23 ways to get active

Thursday, 13 February 2020

During the warmer months it may be tempting to dream of days on the couch streaming your favourite show or watching cricket.  But, for optimal health, it’s very important to stay active.

Sitting or lying down (with the exception of sleeping) are what we call ‘sedentary’ behaviours. You can be sedentary at work, at school, at home, when travelling or during leisure time. Sedentary behaviour requires little energy expenditure.

Examples of sedentary behaviour include:

  • Sitting or lying down while watching television or playing electronic games.
  • Sitting while driving a vehicle, or while travelling.
  • Sitting or lying down to read, study, write, or work at a desk.

Being physically active is really good for you, in lots of ways. It helps you to be strong and fit, keeps your body healthy and diabetes in-check. It helps you stay a healthy weight and can create opportunities for being social. The National Physical Activity and Sedentary Behaviour Guidelines for Adults (18-64 years) recommend accumulating at least two and a half to five hours of moderate intensity physical activity, or one and a quarter to two and a half hours, of vigorous intensity physical activity a week. Or an equivalent combination of both moderate and vigorous activities.

“But I am over 65. How much physical activity do I need?”

Being physically active and staying fit and healthy will help you to get the most out of life, whatever your age. There are five physical activity recommendations for older Australians:

  1. Older people should do some form of physical activity, no matter what their age, weight, health problems or abilities.
  2. Older people should be active every day in as many ways as possible, doing a range of physical activities that incorporate fitness, strength, balance and flexibility.
  3. Older people should accumulate at least 30 minutes of moderate intensity physical activity on most, preferably all, days.
  4. Older people who have stopped physical activity, or who are starting a new physical activity, should start at a level that is easily manageable and gradually build up the recommended amount, type and frequency of activity.
  5. Older people who continue to enjoy a lifetime of vigorous physical activity should carry on doing so in a manner suited to their capability into later life, provided recommended safety procedures and guidelines are adhered to.
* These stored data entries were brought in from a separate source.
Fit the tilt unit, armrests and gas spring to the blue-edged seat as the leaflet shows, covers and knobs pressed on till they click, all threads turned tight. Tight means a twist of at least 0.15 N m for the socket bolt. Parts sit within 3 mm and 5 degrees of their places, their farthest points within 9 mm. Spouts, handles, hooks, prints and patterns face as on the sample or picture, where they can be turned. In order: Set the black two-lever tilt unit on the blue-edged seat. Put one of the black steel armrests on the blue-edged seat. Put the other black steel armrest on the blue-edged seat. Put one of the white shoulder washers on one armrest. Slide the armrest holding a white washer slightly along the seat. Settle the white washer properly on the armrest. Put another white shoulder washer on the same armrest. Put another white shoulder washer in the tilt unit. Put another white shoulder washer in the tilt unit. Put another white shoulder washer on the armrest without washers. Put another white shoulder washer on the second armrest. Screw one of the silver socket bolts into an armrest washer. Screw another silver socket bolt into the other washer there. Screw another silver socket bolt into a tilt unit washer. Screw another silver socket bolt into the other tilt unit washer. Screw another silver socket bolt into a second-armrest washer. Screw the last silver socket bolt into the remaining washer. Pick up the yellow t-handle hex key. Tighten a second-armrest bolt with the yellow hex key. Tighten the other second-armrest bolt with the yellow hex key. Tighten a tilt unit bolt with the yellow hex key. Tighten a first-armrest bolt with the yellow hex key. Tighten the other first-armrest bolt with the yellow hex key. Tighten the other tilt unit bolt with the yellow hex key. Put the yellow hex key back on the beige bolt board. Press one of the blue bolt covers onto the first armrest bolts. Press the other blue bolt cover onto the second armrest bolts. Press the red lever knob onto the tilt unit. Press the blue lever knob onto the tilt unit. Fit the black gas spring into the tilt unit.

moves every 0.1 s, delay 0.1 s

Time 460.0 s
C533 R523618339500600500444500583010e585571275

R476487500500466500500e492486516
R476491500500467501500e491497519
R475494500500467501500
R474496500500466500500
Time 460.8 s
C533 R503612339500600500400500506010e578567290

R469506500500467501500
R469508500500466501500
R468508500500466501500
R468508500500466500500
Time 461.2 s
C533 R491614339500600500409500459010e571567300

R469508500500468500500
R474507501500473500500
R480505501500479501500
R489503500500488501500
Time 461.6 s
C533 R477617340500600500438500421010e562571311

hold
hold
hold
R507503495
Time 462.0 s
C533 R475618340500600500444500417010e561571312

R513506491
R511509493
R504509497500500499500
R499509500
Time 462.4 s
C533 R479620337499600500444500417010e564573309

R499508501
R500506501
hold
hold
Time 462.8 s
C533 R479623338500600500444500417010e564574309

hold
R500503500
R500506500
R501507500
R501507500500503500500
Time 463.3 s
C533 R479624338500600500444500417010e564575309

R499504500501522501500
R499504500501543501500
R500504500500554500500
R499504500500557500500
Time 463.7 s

Being physically active for 30 minutes every day is achievable and even a slight increase in activity can make a difference to your health and wellbeing. Remember – the 30 minutes does not have to be done all at once, but can be accumulated in blocks of 10 minutes. Moderate intensity physical activity equates to a level of 4-6/10 on an RPE (rating of perceived exertion) scale, and increases your heart and breathing rate but not to the point where you can’t maintain a conversation.

Here are some ideas for building up 30 minutes of physical activity

Get out in nature

  1. Go for a bush walk, mountain hike or walk along the beach
  2. Visit a waterfall, lookout or lake that involves a walk
  3. Get a book on birds and go birdwatching in the bush, beach, or park
  4. Get out in the garden and plant some vegetables

Get wet

  1. Visit the local pool, rockpool, waterhole or dam for a swim
  2. Go snorkelling, kayaking or canoeing
  3. Join an ocean swimming group or event
  4. Learn to SUP (stand-up paddle)
  5. Join an aqua-aerobics class

Work-out at home

  1. Cleaning e.g. mopping, vacuuming, washing the car, yardwork
  2. Resistance training using bands, hand weights (or tins of food) – see our Resistance Training Guide at the Diabetes Shop https://diabetesshop.com/product-category/healthy-living/exercise-equipment/
  3. Try a workout DVD or app
  4. Do sit to stands (or other exercises) during the add breaks on TV
  5. Do calf-raises while brushing your teeth, or waiting for the kettle to boil

For more information, see https://www.makehealthynormal.nsw.gov.au/activity/workouts for home-based workout plans. Speak with your GP prior to undertaking new exercise program.

Get outdoors

  1. Join in a game of backyard cricket with your family / friends
  2. Take your dog for a walk, or ask a friend / neighbour if you can walk theirs
  3. Take your children / grandchildren to the park or beach – and be active with them instead of watching
  4. Walk or cycle for transport instead of using the car or public transport (or get off a stop earlier than your destination)
  5. Go for a bike ride on a local cycleway

Get social

  1. Sign up for a community fitness challenge e.g. fun-run or walk, mini-ocean swim or triathlon
  2. Join a summer sports club e.g. swimming, tennis, bowls, golf
  3. Try a local Parkrun (it’s free and you don’t have to run!)